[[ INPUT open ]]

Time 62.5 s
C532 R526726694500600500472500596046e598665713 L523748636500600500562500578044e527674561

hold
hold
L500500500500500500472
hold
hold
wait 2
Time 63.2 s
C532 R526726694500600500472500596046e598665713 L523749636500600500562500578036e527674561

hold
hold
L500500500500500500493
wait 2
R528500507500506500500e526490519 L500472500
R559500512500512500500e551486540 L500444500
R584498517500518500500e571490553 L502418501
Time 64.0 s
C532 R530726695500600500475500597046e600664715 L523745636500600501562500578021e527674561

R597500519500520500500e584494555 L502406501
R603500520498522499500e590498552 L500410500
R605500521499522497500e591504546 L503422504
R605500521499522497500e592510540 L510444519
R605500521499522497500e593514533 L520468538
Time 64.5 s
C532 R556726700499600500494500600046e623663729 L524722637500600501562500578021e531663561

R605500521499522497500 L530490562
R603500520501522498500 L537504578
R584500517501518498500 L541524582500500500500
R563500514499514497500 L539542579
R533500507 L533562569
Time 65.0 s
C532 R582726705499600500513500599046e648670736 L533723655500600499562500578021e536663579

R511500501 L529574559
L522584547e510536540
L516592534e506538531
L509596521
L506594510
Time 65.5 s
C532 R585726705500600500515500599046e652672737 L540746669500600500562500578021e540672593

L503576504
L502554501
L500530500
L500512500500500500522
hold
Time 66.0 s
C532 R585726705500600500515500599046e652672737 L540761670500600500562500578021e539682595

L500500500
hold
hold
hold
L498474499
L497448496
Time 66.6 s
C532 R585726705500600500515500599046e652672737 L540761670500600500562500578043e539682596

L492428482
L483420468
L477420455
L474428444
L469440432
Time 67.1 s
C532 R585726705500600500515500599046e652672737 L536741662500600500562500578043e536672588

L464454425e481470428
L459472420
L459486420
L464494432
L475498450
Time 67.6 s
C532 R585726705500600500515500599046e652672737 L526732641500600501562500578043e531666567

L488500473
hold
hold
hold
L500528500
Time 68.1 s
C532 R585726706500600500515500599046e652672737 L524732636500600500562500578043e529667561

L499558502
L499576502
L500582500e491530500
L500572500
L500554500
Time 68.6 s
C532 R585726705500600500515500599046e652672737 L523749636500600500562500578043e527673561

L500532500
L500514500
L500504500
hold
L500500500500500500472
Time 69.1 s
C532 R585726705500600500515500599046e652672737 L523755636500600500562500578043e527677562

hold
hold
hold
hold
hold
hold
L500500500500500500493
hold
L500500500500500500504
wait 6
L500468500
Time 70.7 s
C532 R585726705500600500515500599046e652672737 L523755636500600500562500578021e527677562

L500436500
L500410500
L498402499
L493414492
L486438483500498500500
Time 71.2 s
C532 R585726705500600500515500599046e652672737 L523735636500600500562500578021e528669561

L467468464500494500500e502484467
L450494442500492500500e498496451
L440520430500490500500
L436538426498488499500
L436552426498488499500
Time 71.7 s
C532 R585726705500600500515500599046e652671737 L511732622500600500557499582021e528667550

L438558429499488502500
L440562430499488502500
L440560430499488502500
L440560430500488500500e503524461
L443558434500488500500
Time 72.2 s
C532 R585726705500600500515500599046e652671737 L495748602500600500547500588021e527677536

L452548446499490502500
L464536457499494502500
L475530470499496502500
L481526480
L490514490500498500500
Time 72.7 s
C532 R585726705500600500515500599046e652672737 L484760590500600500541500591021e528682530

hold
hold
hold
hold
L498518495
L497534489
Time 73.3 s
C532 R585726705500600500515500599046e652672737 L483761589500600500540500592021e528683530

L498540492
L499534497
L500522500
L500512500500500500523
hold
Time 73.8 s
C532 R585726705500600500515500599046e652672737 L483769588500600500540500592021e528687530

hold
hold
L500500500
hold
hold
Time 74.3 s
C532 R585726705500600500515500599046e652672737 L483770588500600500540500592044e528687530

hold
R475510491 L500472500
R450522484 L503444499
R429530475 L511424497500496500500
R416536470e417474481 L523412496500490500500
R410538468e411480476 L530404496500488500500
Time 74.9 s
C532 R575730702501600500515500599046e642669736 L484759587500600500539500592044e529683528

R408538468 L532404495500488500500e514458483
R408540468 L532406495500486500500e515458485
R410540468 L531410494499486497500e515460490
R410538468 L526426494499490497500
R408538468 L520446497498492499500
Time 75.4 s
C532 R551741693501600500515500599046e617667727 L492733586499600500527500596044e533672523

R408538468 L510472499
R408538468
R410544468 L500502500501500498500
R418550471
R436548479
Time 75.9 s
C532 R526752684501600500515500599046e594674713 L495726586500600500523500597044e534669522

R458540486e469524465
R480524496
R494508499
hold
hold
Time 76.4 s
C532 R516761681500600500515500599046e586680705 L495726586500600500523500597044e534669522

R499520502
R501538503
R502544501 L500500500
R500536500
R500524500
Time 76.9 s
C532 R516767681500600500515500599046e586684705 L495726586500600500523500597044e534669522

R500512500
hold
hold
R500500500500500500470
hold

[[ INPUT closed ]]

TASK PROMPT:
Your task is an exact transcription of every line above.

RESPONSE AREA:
Time 62.5 s
C532 R526726694500600500472500596046e598665713 L523748636500600500562500578044e527674561

hold
hold
L500500500500500500472
hold
hold
wait 2
Time 63.2 s
C532 R526726694500600500472500596046e598665713 L523749636500600500562500578036e527674561

hold
hold
L500500500500500500493
wait 2
R528500507500506500500e526490519 L500472500
R559500512500512500500e551486540 L500444500
R584498517500518500500e571490553 L502418501
Time 64.0 s
C532 R530726695500600500475500597046e600664715 L523745636500600501562500578021e527674561

R597500519500520500500e584494555 L502406501
R603500520498522499500e590498552 L500410500
R605500521499522497500e591504546 L503422504
R605500521499522497500e592510540 L510444519
R605500521499522497500e593514533 L520468538
Time 64.5 s
C532 R556726700499600500494500600046e623663729 L524722637500600501562500578021e531663561

R605500521499522497500 L530490562
R603500520501522498500 L537504578
R584500517501518498500 L541524582500500500500
R563500514499514497500 L539542579
R533500507 L533562569
Time 65.0 s
C532 R582726705499600500513500599046e648670736 L533723655500600499562500578021e536663579

R511500501 L529574559
L522584547e510536540
L516592534e506538531
L509596521
L506594510
Time 65.5 s
C532 R585726705500600500515500599046e652672737 L540746669500600500562500578021e540672593

L503576504
L502554501
L500530500
L500512500500500500522
hold
Time 66.0 s
C532 R585726705500600500515500599046e652672737 L540761670500600500562500578021e539682595

L500500500
hold
hold
hold
L498474499
L497448496
Time 66.6 s
C532 R585726705500600500515500599046e652672737 L540761670500600500562500578043e539682596

L492428482
L483420468
L477420455
L474428444
L469440432
Time 67.1 s
C532 R585726705500600500515500599046e652672737 L536741662500600500562500578043e536672588

L464454425e481470428
L459472420
L459486420
L464494432
L475498450
Time 67.6 s
C532 R585726705500600500515500599046e652672737 L526732641500600501562500578043e531666567

L488500473
hold
hold
hold
L500528500
Time 68.1 s
C532 R585726706500600500515500599046e652672737 L524732636500600500562500578043e529667561

L499558502
L499576502
L500582500e491530500
L500572500
L500554500
Time 68.6 s
C532 R585726705500600500515500599046e652672737 L523749636500600500562500578043e527673561

L500532500
L500514500
L500504500
hold
L500500500500500500472
Time 69.1 s
C532 R585726705500600500515500599046e652672737 L523755636500600500562500578043e527677562

hold
hold
hold
hold
hold
hold
L500500500500500500493
hold
L500500500500500500504
wait 6
L500468500
Time 70.7 s
C532 R585726705500600500515500599046e652672737 L523755636500600500562500578021e527677562

L500436500
L500410500
L498402499
L493414492
L486438483500498500500
Time 71.2 s
C532 R585726705500600500515500599046e652672737 L523735636500600500562500578021e528669561

L467468464500494500500e502484467
L450494442500492500500e498496451
L440520430500490500500
L436538426498488499500
L436552426498488499500
Time 71.7 s
C532 R585726705500600500515500599046e652671737 L511732622500600500557499582021e528667550

L438558429499488502500
L440562430499488502500
L440560430499488502500
L440560430500488500500e503524461
L443558434500488500500
Time 72.2 s
C532 R585726705500600500515500599046e652671737 L495748602500600500547500588021e527677536

L452548446499490502500
L464536457499494502500
L475530470499496502500
L481526480
L490514490500498500500
Time 72.7 s
C532 R585726705500600500515500599046e652672737 L484760590500600500541500591021e528682530

hold
hold
hold
hold
L498518495
L497534489
Time 73.3 s
C532 R585726705500600500515500599046e652672737 L483761589500600500540500592021e528683530

L498540492
L499534497
L500522500
L500512500500500500523
hold
Time 73.8 s
C532 R585726705500600500515500599046e652672737 L483769588500600500540500592021e528687530

hold
hold
L500500500
hold
hold
Time 74.3 s
C532 R585726705500600500515500599046e652672737 L483770588500600500540500592044e528687530

hold
R475510491 L500472500
R450522484 L503444499
R429530475 L511424497500496500500
R416536470e417474481 L523412496500490500500
R410538468e411480476 L530404496500488500500
Time 74.9 s
C532 R575730702501600500515500599046e642669736 L484759587500600500539500592044e529683528

R408538468 L532404495500488500500e514458483
R408540468 L532406495500486500500e515458485
R410540468 L531410494499486497500e515460490
R410538468 L526426494499490497500
R408538468 L520446497498492499500
Time 75.4 s
C532 R551741693501600500515500599046e617667727 L492733586499600500527500596044e533672523

R408538468 L510472499
R408538468
R410544468 L500502500501500498500
R418550471
R436548479
Time 75.9 s
C532 R526752684501600500515500599046e594674713 L495726586500600500523500597044e534669522

R458540486e469524465
R480524496
R494508499
hold
hold
Time 76.4 s
C532 R516761681500600500515500599046e586680705 L495726586500600500523500597044e534669522

R499520502
R501538503
R502544501 L500500500
R500536500
R500524500
Time 76.9 s
C532 R516767681500600500515500599046e586684705 L495726586500600500523500597044e534669522

R500512500
hold
hold
R500500500500500500470
hold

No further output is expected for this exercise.